Na delegacia, Felipe Araújo diz que passou mal ao ir comprar pamonha

O cantor foi flagrado dormindo em seu carro no meio da rua, nesta quinta-feira (11/07/2019), e acordou com a polícia

Reprodução/TV AnhangueraReprodução/TV Anhanguera

atualizado 11/07/2019 17:09

O cantor Felipe Araújo passou boa parte desta quinta-feira (11/07/2019) na delegacia. Após ser abordado pela polícia por estar dormindo dentro de seu carro, na Avenida Jamel Cecílio, em Goiânia, o rapaz foi encaminhado para a Delegacia de Investigação de Crimes de Trânsito (Dict).

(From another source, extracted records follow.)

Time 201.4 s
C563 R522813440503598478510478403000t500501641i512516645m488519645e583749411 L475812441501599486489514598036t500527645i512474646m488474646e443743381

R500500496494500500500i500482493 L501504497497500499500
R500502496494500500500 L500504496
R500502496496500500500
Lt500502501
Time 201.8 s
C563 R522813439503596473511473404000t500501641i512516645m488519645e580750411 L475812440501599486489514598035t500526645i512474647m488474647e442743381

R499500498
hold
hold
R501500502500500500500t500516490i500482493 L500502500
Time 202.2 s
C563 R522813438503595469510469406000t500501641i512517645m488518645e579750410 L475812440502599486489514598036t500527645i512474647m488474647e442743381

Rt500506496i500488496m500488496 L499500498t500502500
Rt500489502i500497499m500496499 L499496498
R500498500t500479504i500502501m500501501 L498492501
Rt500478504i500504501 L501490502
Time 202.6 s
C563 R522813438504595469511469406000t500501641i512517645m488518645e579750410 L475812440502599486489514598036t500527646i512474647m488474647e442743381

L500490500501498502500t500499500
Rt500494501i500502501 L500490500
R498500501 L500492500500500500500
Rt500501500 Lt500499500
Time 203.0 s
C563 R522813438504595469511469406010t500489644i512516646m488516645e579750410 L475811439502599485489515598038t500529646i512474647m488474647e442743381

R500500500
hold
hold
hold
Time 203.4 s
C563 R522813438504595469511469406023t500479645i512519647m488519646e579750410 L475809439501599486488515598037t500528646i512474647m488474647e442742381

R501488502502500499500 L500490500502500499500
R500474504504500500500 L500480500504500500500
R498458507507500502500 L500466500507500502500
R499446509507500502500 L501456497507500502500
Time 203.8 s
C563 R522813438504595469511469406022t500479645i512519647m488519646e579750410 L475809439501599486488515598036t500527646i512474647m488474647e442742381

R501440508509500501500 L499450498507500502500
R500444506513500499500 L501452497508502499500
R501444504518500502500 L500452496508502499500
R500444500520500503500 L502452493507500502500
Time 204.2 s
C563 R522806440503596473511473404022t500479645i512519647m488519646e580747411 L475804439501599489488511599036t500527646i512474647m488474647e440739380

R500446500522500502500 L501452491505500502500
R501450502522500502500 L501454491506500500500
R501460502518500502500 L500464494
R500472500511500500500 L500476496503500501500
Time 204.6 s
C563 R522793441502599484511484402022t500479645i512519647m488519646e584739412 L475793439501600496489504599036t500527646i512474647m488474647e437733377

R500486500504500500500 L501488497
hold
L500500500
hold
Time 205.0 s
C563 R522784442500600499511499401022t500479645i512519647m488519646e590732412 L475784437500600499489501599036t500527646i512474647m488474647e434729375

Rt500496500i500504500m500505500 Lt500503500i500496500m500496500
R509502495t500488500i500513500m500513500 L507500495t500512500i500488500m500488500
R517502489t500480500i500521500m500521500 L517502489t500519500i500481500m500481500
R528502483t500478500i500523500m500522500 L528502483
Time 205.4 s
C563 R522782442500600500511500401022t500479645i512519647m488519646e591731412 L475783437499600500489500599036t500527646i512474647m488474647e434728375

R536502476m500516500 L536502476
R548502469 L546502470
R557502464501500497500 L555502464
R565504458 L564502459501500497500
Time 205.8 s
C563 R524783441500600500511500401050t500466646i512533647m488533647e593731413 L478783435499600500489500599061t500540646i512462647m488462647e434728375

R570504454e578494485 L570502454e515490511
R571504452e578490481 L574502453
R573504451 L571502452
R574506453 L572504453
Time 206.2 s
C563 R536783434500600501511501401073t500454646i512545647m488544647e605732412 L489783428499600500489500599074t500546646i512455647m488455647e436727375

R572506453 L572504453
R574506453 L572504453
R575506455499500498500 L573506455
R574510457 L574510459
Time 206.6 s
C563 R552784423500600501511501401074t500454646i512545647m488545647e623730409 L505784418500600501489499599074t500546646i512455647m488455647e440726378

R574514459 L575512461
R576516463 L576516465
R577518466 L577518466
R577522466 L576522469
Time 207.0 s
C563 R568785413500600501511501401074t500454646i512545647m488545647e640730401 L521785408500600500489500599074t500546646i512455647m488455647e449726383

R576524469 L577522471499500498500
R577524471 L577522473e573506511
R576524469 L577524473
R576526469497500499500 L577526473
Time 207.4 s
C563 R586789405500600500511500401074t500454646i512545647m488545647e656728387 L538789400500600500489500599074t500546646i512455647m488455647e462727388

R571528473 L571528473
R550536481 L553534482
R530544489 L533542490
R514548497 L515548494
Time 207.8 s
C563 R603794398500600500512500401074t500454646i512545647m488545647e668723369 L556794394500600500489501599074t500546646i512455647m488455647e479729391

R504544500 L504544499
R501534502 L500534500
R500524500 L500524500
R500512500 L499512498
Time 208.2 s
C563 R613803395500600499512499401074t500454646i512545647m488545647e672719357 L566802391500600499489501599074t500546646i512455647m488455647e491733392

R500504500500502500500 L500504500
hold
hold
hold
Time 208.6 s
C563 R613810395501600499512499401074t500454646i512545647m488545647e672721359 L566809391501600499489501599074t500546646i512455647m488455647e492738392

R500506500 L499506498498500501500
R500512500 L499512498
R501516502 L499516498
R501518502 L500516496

No local, conforme informações do portal G1, Felipe negou ter dormido ao voltante. “Não cochilei, não, isso é conversa fiada. Fui comprar uma pamonha perto da casa do meu pai, passei mal, parei o carro e, coincidentemente, tinha um carro da SMT [Secretaria Municipal de Trânsito, Transporte e Mobilidade] logo atrás de mim. Eles me abordaram, viram que eu não tinha habilitação”, contou.

“Eu não escolhi parar ali, senti um mal-estar e parei o carro para não seguir”, explicou o músico. Felipe, diante da Polícia Militar, não quis realizar o teste do bafômetro. A delegada Adriana Fernandes de Carvalho informou que o método (apesar da recusa do artista) não foi necessário.

“Ele estava bem, consciente, fala normal. Não vimos necessidade de teste”, afirmou, evidenciando o fato de Felipe não ter inferido bebida alcoólica.

O artista também desabafou sobre não possuir CNH (Carteira Nacional de Habilitação). “Não sei com que tempo vou tirar essa habilitação. Acho que não vou tirar pela falta de tempo, mas tenho várias pessoas que podem dirigir pra mim. Meus amigos, meu pai, minha família”, disse.

“Foi inocência. A pamonharia era muito perto de casa. Nunca imaginei que isso fosse acontecer”, declarou ainda. Felipe, conforme a delegada, já foi intimado a comparecer a uma audiência no Juizado Especial Criminal por dirigir sem CNH.

“Se for condenado, pode ter que cumprir uma pena alternativa, tipo pagamento de cesta básica. Mas antes de haver condenação, pode ocorrer uma transação penal, que é uma espécie de acordo. Nesse caso, ele não pode cometer outro crime desse dentro de cinco anos”, disse Adriana.

Segundo o G1, João Reis, pai do artista, se referiu ao episódio como “um vacilo”, mas que rendeu ao herdeiro “um aprendizado”.